I know we were very lucky but she actually never asked when she was going home. And, when she did mention home it was her childhood home. Keep in mind, the dementia prevents your grandmothe from thinking clearly so family has to make things as easy as possible for her.
When it became certain that my 96 year old great aunt would not be able to return to her home, we still kept up the fiction that she was going to residential care to convalesce - helpful that in the olden days, when she was a gal, nursing homes often were called convalescent homes - and that story never had to change. We kept her apartment ticking over; and as a matter of fact had she ever wanted to go and see it we'd have been happy to take her. But not many people are as stoical and blithe in their outlook as darling auntie was, may her memory be for a blessing...
Anyway. If you are becoming concerned that your mother is in for a nasty shock at the end of rehab, you'd better start gently preparing her. Don't tell her what's happening: instead, ask her questions. Such as "suppose we thought about getting you better first, giving you more time to build your strength up - how would you feel about trying that?" or "What has the doctor said about your being able to go home? There's still quite a lot to think about, you know." So that you're working round to a "not yet" rather than a flat "no." And for heaven's sake don't get into an argument about it! We'll see, or let's see, or one thing at a time, or maybe, or even we'll do our best - these are all useful responses to keep in mind.

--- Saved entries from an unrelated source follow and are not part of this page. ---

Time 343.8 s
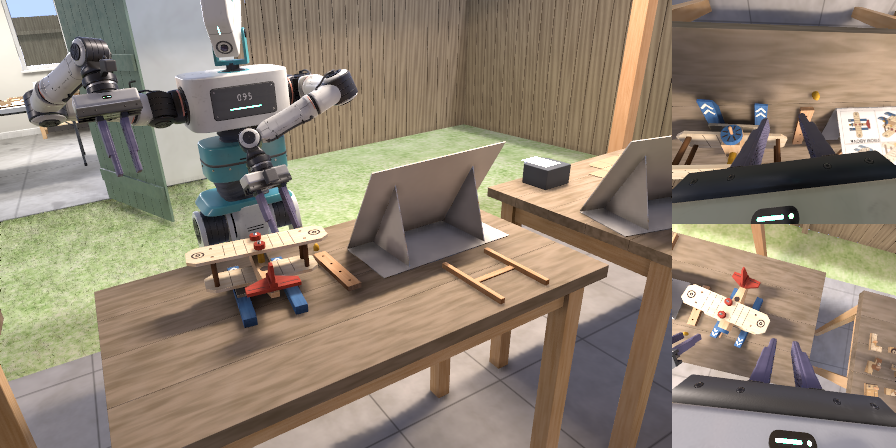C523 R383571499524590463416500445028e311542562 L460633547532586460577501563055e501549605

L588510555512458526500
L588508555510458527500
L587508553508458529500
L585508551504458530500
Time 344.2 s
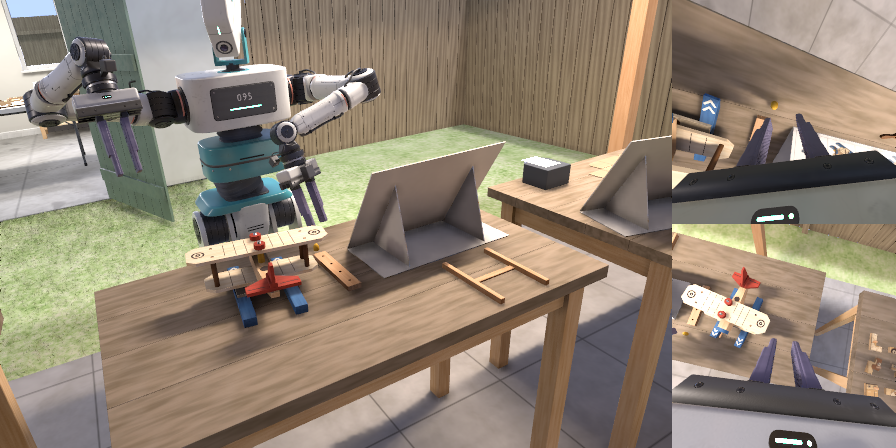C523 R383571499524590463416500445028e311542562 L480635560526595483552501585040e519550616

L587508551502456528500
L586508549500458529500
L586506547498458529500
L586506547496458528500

She is in fact mentioning home. Whenever I talk to her or visit her at rehab she says she wants to go home. So far I have danced around the issue and avoided saying things like "you have to do your best at PT so you can go home!".
I believe that when she says she wants to go home, she is indeed talking about her current residence, not childhood home, etc.
The amount of time remaining in rehab depends on her progress and participation. Something like 10-20 days.
I don't really think she's looking ahead at the plan per se. In her mind there is only one possible plan: going home!
Either your grandmother is looking ahead and asking what the plan is, in which case she has a right to be involved in the discussion and to express a view of her own;
Or she isn't, in which case you go ahead and develop a care plan in consultation with her health care team and decide on her behalf what options overall would be least upsetting for her (including whether or not to raise the subject of her home - I personally would vote 'no' unless she herself brings it up).
How much more time to do you have to work with before she needs to move on from rehab?
Some have found taking their love one back to see the house one more time created a terrible problem.... the elder refused to leave the house to get back into the car.
If Grandmother is asking to go "home", you need to quiz her to find out which home is she talking about. For my Mom, I thought it was the house that she and Dad had sheared for many decades.... turned it it was her childhood home from the late 1900-1920's that she wanted to go back and see.
At Assisted Living bring items from her home, hang up pictures that she always likes. For my Dad, his prize possessions where hundreds of books, so we brought that along with all the bookcases which thankfully fitted.